By Osamu Tsukimori
TOKYO (Reuters) - Oil inched up on Thursday amid ongoing tensions over the death of a prominent Saudi journalist, with prices steadying after a big drop overnight due to a jump in U.S. crude stockpiles.
U.S. West Texas Intermediate crude for October delivery was up 12 cents, or 0.2 percent, at $69.87 a barrel by 0413 GMT, after falling 3 percent in the previous session to settle below $70 for the first time in a month.
Front-month London Brent crude for December delivery was up 13 cents, or 0.2 percent, at $80.18, having ended down 1.7 percent.
U.S. crude stocks rose 6.5 million barrels last week, the U.S. Energy Information Administration said on Wednesday, the fourth straight weekly build and almost triple what analysts had forecast. [EIA/S]
"The impact of the inventory-jump weighed on the market and oil seems bearish," said Kaname Gokon, a trader in Japan.
"The United States may have to go ahead with sanctions on Saudi Arabia, which could push prices higher, but Russia and other producers are set to increase supplies."
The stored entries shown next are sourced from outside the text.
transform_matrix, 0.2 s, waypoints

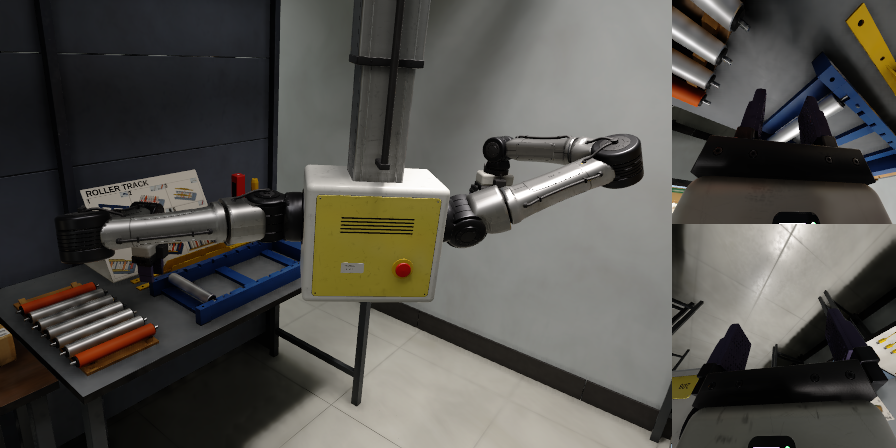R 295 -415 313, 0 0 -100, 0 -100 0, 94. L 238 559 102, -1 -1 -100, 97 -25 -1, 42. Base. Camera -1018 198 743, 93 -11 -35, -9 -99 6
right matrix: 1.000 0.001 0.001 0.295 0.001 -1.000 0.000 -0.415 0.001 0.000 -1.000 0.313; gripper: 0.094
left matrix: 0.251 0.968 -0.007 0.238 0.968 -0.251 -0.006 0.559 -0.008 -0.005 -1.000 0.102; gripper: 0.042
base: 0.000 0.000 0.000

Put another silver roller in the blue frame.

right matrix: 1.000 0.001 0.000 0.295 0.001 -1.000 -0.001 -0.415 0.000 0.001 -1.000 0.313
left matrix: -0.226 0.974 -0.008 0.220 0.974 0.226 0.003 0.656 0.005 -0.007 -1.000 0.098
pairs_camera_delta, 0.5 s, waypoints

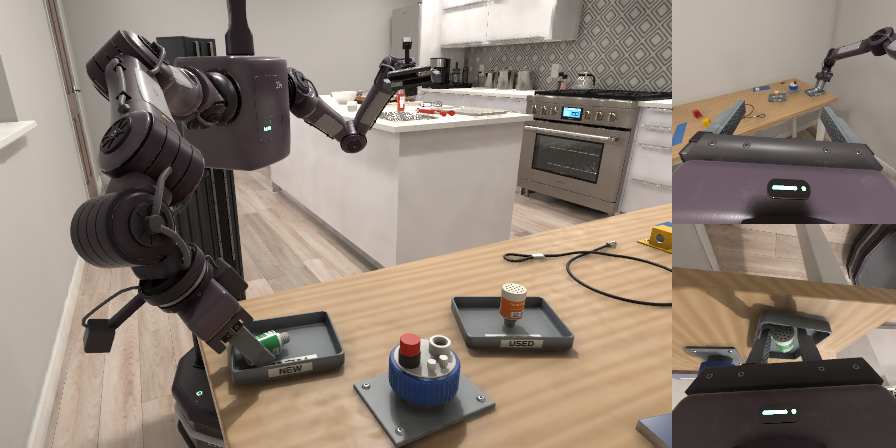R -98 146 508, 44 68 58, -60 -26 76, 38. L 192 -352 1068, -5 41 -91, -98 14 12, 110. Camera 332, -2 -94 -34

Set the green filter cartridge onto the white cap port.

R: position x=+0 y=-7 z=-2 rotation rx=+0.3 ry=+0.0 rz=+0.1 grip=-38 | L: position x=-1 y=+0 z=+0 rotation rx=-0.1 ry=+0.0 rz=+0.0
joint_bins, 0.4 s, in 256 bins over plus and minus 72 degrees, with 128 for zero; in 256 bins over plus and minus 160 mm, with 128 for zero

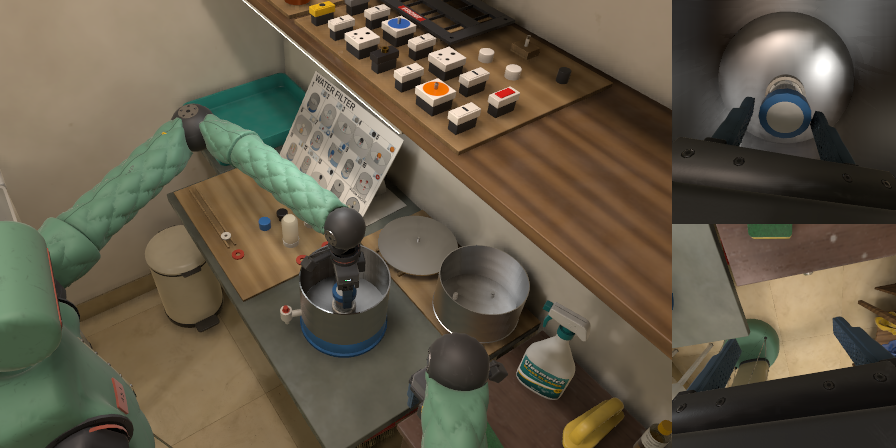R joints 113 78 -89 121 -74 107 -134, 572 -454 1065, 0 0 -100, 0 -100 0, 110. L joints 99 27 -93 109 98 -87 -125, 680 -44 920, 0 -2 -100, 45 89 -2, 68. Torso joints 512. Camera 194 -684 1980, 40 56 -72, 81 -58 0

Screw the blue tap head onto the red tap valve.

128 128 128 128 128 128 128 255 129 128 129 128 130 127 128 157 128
Inventories rose sharply even as U.S. crude production slipped 300,000 barrels per day (bpd) to 10.9 million bpd last week due to the effects of offshore facilities closing temporarily for Hurricane Michael.
U.S. lawmakers pointed the finger at the Saudi leadership over the disappearance of prominent Saudi critic and journalist Jamal Khashoggi, suggesting sanctions could be possible.
Saudi Arabia denies that it had any role in Khashoggi's disappearance.
Western pressure mounted on Riyadh to provide answers, but comments by President Donald Trump suggested the White House may not take additional action against the Saudis, particularly after Saudi Arabia said it will conduct an investigation.
Investors worry Saudi Arabia could use oil supply to retaliate against critics. But Saudi Arabia has assured OPEC that it is "committed, capable and willing" to ensure there will be no shortage in the oil market, OPEC's secretary-general said on Wednesday.
Saudi Arabia and Kuwait will struggle to resume oil production from jointly operated fields that produced some 500,000 bpd any time soon due to operational differences and souring political ties, sources said on Wednesday.
Signs that Iranian oil exports have been falling more steeply than some in the market expected amid looming U.S. sanctions have underpinned the oil market.